[Date Prev][Date Next][Thread Prev][Thread Next][Date Index][Thread Index]

Re: [HTCondor-users] dagman job submit times



On Mon, 18 Mar 2013, Stephen Pietrowicz wrote:

We've got a pool of nodes totaling about 1000 cores. We have a DAGman submit the jobs. In the configuration, we have:

DAGMAN_MAX_SUBMITS_PER_INTERVAL=1000
DAGMAN_SUBMIT_DELAY=0
DAGMAN_USER_LOG_SCAN_INTERVAL=5

When we look at the log files, we're only seeing 23 or 23 jobs submitted per second, sometimes as low as 11-15 per second. (This is all from information gathered from the .log file Condor generates).

Is this expected behavior, or is there something else we need to figure to have DAGman increase the submission rate?

I haven't run a test on this in a while, but I think the numbers you're seeing are pretty much what is expected.
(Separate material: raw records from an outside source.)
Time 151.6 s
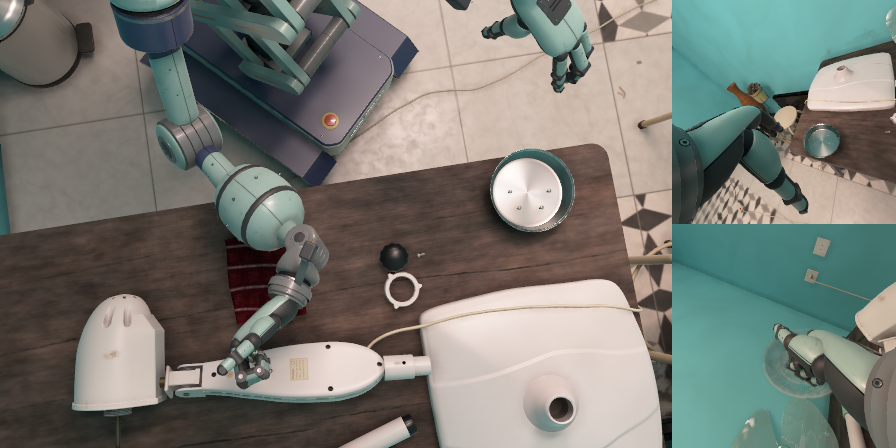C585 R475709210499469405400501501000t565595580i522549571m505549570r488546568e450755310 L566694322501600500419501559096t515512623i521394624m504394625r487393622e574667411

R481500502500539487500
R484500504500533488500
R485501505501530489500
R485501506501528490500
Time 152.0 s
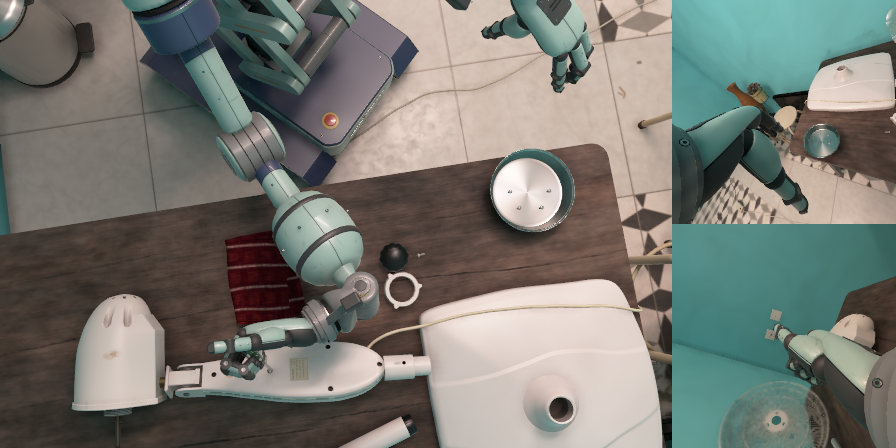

The last time we tested this, the overhead of DAGMan itself was pretty minimal, and the submission rate largely depended on how long a condor_submit command took to run, which largely depends on how busy your schedd is.

There's simple way to test this -- just make a script that does, say, 100 consecutive condor_submits, without any kind of logic, and time how long that takes to run. That should give you a good idea whether your DAGMan is causing any significant overhead.

Kent Wenger
CHTC Team